There is no doubt that modern politics, as well as modern economic life, has strayed far indeed from the Althusian ideal. Some, indeed, may mock it as hopelessly naïve: the real world is one of cutthroat competition, and the only way to get a fair shake is by establishing mechanisms of “countervailing power” to gain leverage over those who are trying to gain leverage over you. Such a political economy, however, presupposes a philosophy of nature, a Darwinian nature “red in tooth and claw” rather than a Christian nature in which, “just as each [creature’ has a law which directs it to best seek its own perfection and completion, so also there is another law concerning how they must relate as parts of one body. This law binds them to serve one another’s good and to prefer the good of the whole before their own particular interests.”[3]

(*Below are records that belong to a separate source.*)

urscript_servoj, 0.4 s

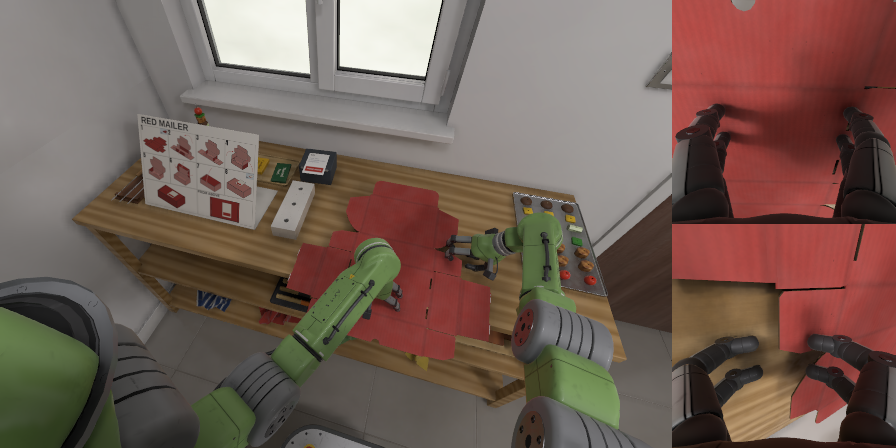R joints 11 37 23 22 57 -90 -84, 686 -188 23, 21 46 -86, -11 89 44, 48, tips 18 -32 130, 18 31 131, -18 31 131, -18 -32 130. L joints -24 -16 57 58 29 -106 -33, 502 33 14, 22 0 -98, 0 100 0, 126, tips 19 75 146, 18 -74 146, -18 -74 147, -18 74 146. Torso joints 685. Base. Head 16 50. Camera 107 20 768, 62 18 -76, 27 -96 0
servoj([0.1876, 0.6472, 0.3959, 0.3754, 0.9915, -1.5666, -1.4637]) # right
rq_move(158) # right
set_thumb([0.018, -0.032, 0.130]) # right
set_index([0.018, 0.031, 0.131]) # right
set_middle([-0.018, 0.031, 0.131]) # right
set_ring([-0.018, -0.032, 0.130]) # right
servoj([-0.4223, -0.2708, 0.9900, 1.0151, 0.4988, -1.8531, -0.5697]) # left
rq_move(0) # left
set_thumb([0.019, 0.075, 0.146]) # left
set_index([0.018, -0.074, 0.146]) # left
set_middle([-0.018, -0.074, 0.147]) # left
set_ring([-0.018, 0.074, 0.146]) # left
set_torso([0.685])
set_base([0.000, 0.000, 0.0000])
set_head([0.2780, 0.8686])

To restore our current marketplace of algorithmic governance and arbitration agreements to a marketplace of genuine symbiosis will require, to be sure, stubborn resistance, radical reform, and hard work lasting generations. Ultimately, however, such work is more likely to succeed if it begins by presupposing a hidden harmony between managers and workers, producers and consumers, than if it assumes a war of all against all and just tries to give more weapons to the weak. Ahmari, I think, still knows this, still believes in a truly common good. His readers, however, could be forgiven for concluding otherwise.
[1] Althusius, Politica, ed. and trans. by Frederick Carney, p. 17.
[2] Althusius, Politica, p. 34.
[3] Richard Hooker, Laws of Ecclesiastical Polity in Modern English, ed. and trans. by Bradford Littlejohn, Bradley Belschner, and Brian Marr, p. 58.